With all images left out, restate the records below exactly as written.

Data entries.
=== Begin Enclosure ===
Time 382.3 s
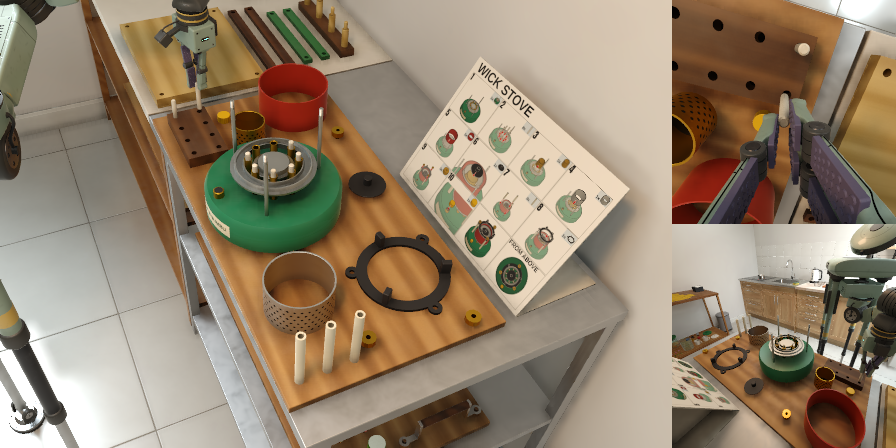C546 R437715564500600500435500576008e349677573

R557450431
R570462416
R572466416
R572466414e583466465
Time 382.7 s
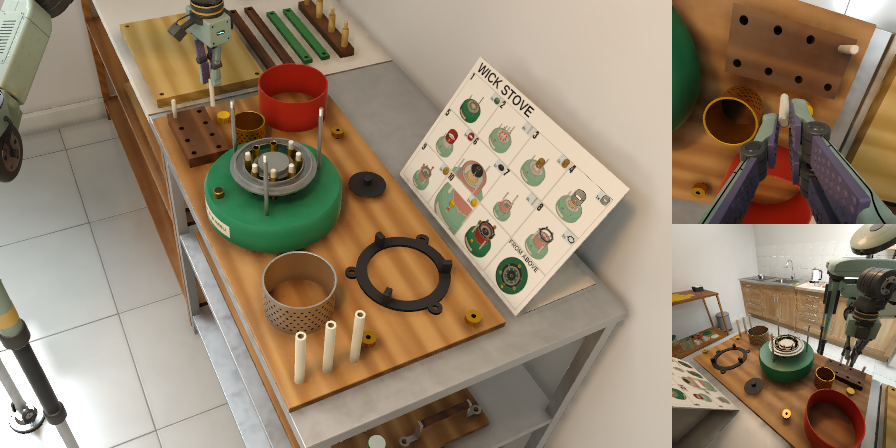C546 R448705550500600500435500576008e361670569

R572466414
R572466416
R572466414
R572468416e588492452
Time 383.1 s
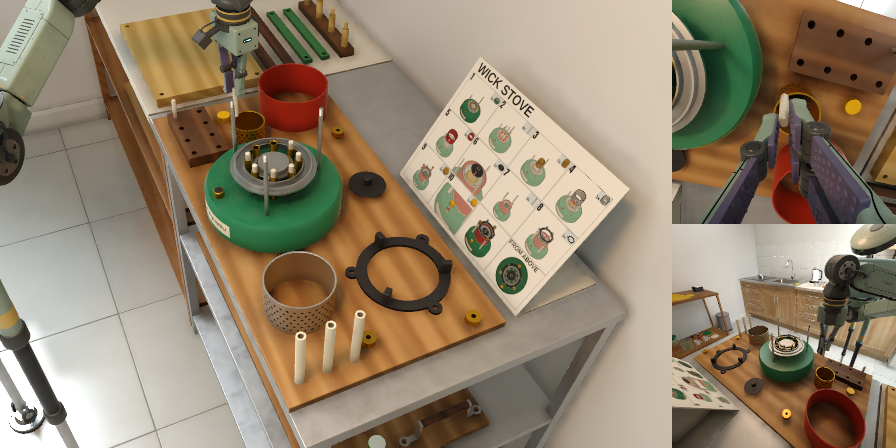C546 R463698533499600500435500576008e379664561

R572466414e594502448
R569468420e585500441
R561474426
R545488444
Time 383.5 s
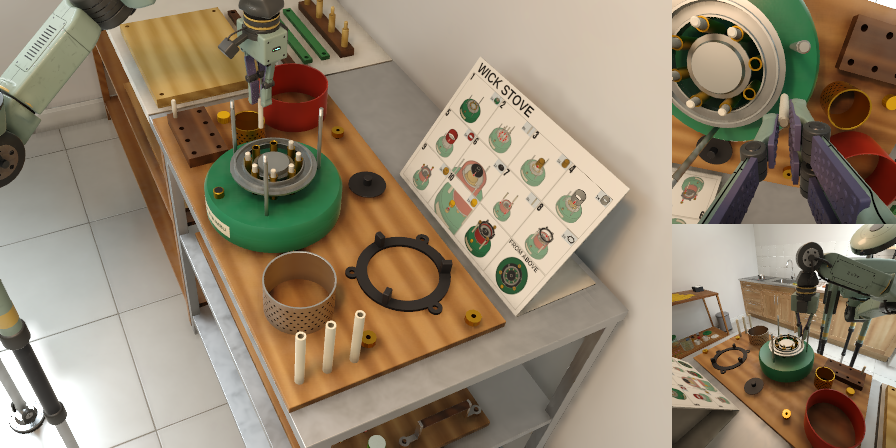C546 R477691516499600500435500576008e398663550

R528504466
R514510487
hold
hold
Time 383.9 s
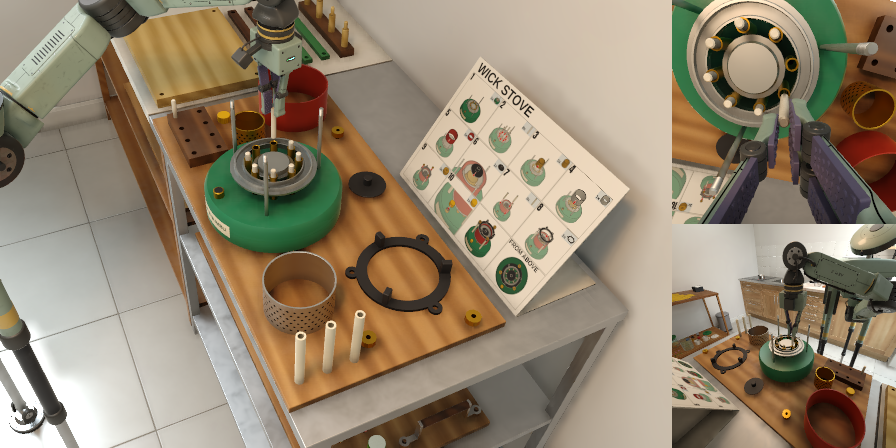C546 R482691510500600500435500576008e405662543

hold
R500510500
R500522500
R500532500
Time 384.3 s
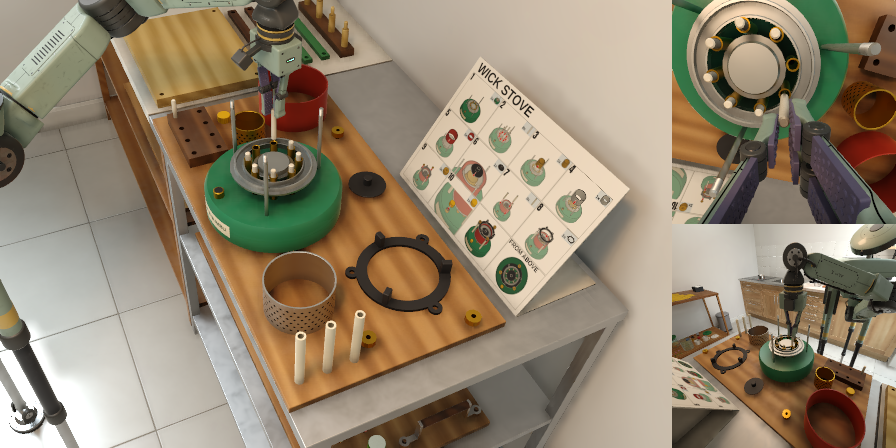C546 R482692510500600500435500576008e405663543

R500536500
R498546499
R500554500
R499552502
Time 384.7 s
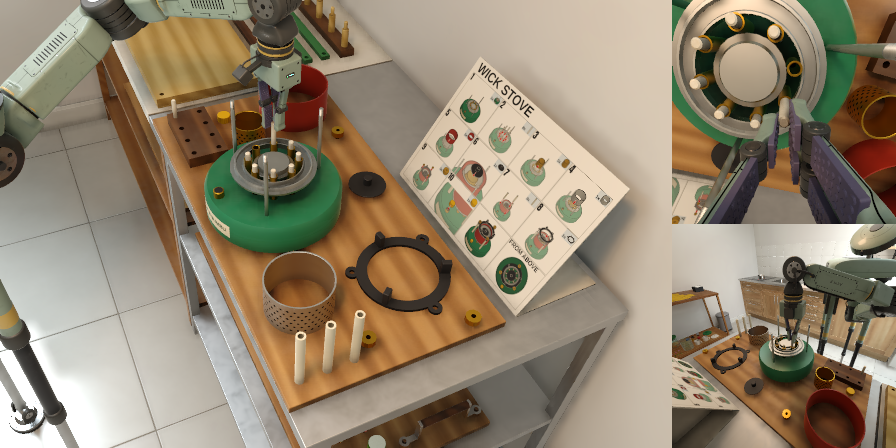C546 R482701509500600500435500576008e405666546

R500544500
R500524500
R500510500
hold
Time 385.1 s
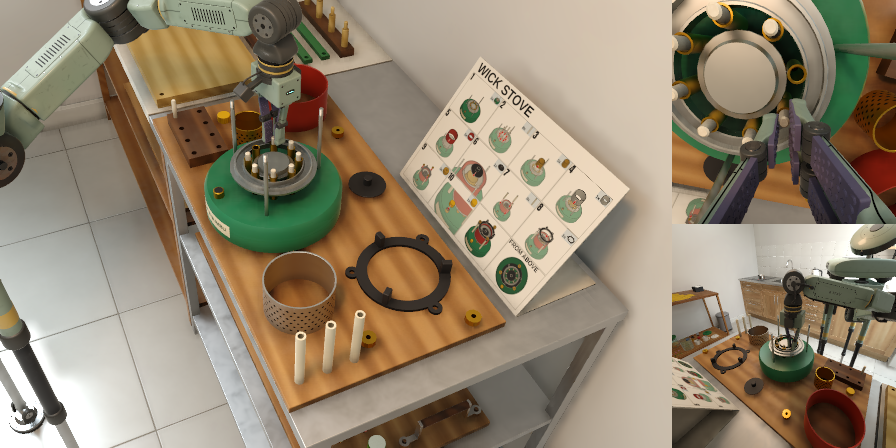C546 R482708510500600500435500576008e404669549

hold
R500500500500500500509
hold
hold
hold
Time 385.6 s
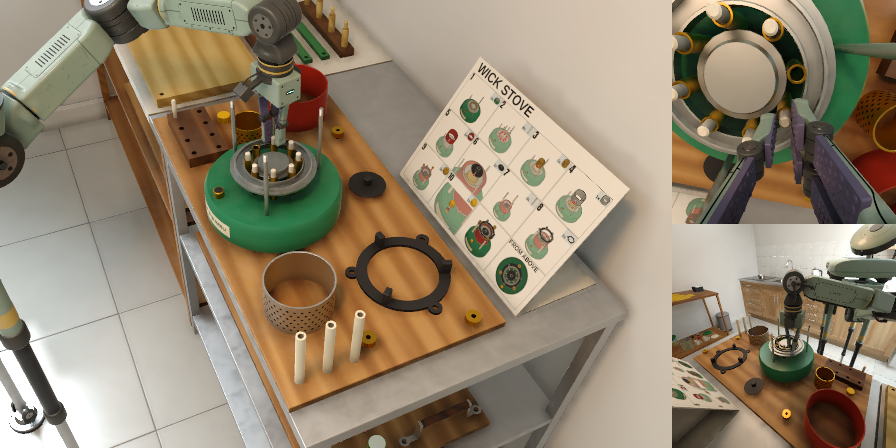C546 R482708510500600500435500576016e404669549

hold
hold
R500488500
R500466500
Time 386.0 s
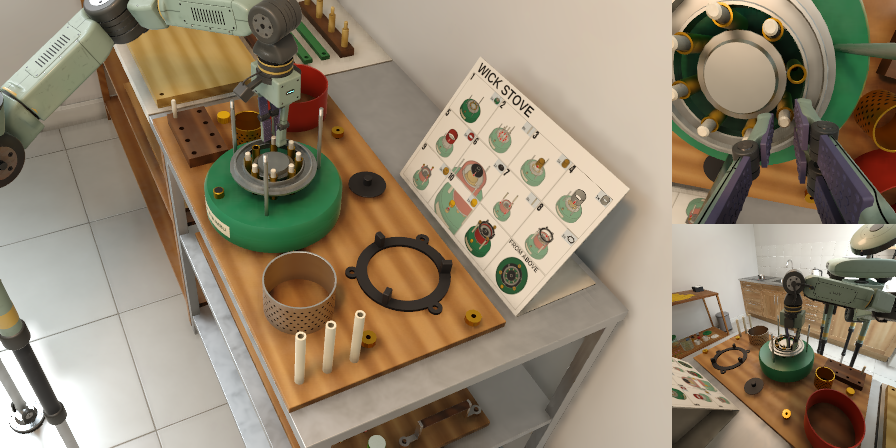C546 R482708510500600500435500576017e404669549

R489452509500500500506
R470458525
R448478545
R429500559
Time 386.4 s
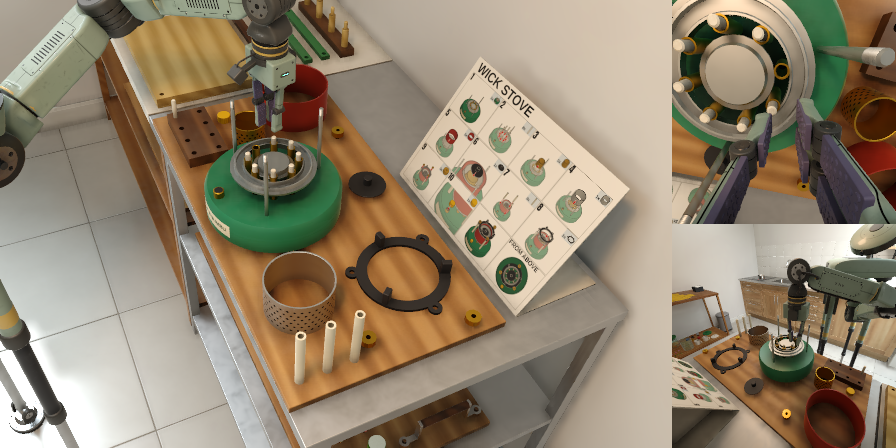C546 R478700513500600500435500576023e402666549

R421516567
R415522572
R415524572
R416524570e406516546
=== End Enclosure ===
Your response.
Time 382.3 s
C546 R437715564500600500435500576008e349677573

R557450431
R570462416
R572466416
R572466414e583466465
Time 382.7 s
C546 R448705550500600500435500576008e361670569

R572466414
R572466416
R572466414
R572468416e588492452
Time 383.1 s
C546 R463698533499600500435500576008e379664561

R572466414e594502448
R569468420e585500441
R561474426
R545488444
Time 383.5 s
C546 R477691516499600500435500576008e398663550

R528504466
R514510487
hold
hold
Time 383.9 s
C546 R482691510500600500435500576008e405662543

hold
R500510500
R500522500
R500532500
Time 384.3 s
C546 R482692510500600500435500576008e405663543

R500536500
R498546499
R500554500
R499552502
Time 384.7 s
C546 R482701509500600500435500576008e405666546

R500544500
R500524500
R500510500
hold
Time 385.1 s
C546 R482708510500600500435500576008e404669549

hold
R500500500500500500509
hold
hold
hold
Time 385.6 s
C546 R482708510500600500435500576016e404669549

hold
hold
R500488500
R500466500
Time 386.0 s
C546 R482708510500600500435500576017e404669549

R489452509500500500506
R470458525
R448478545
R429500559
Time 386.4 s
C546 R478700513500600500435500576023e402666549

R421516567
R415522572
R415524572
R416524570e406516546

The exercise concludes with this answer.